So yeah, not feeling too great which is why I feel the need to have sorrows to drown in the first place.

I think the girl I like doesn't love me but I may just be saying that because she called off work for some reason. My egotistical narcissistic ass thinks it's because she doesn't want to see me even though the last couple times I encountered her went well but maybe that's only my shitty, misinformed perspective. It's a definite possibility that I've just been delusional all along and she doesn't like me in the slightest. God listen to me prattle on as usual about how much I fucking suck. I hate this aspect of myself too. It's just another cog in the awful machine I am. Even if she didn't call out because of me, that just leaves me worried for her like maybe she's injured or sick or maybe she's actually with someone better than me and just wanted to hang out with him. How dare this man be there for her? That should have been me, whoever he is. I'm such a terrible person for thinking this. I know people seem to think I'm too hard on myself but the truth is I'm not. I mean it. I really really am as terrible as I say. This sick obsession of mine isn't cute, it's deplorable. It's disgusting. It's degenerate.
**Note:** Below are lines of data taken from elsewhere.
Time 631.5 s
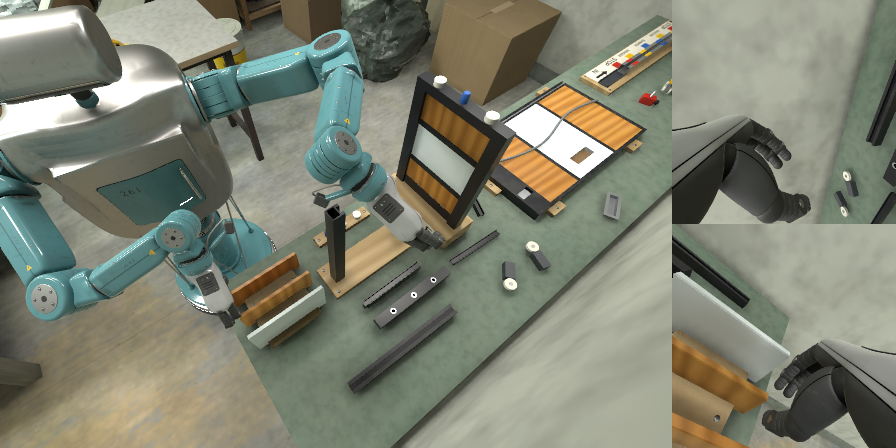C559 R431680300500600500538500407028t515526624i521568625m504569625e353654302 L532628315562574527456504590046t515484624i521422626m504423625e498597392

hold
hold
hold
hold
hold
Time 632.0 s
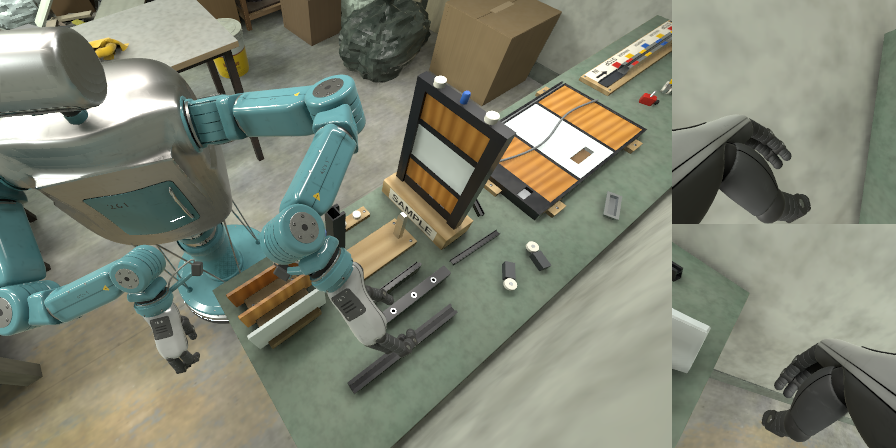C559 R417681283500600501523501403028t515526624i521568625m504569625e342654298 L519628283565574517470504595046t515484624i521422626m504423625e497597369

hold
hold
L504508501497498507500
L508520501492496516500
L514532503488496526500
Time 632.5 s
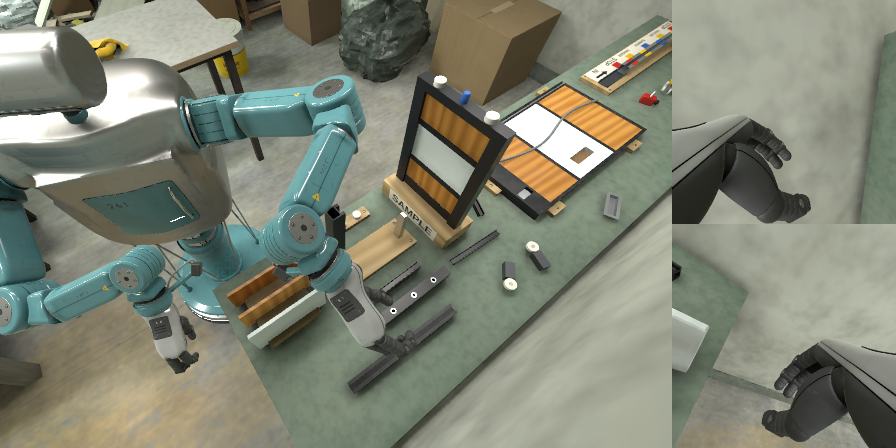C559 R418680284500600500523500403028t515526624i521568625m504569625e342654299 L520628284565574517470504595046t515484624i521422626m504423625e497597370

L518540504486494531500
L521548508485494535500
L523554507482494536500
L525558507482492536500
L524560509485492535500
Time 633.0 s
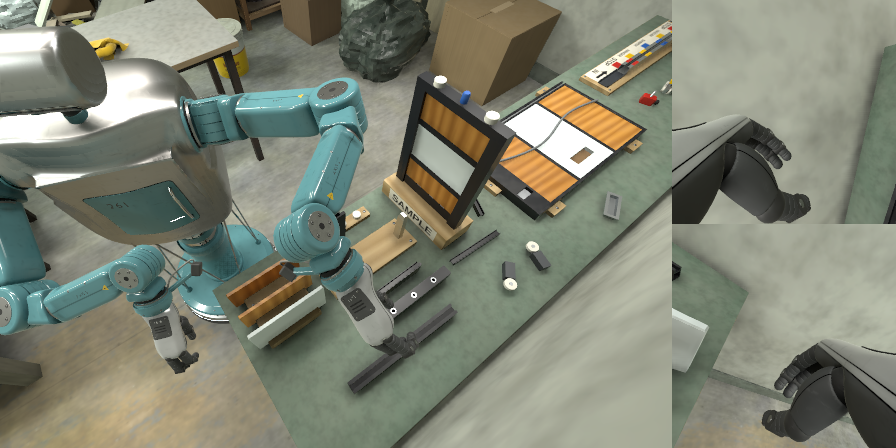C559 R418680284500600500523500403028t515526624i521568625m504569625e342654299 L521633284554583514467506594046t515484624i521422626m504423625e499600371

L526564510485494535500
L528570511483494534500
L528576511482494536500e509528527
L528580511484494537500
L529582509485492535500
In the event that I actually did manage to get with her, I'd probably still find some way to ruin it. To ruin her. Part of why I'm scared is I just don't want to hurt her. I think I love her so much but what do I know? Maybe people are right that I don't know what real love is but if that's true then why is it my lot in life to unfairly never get to experience it just because I'm being naive about it? So many other people get to fail upward when it comes to love what makes me so uniquely awful? I mean I know I am awful but why should I be forced to have to struggle when so many others don't?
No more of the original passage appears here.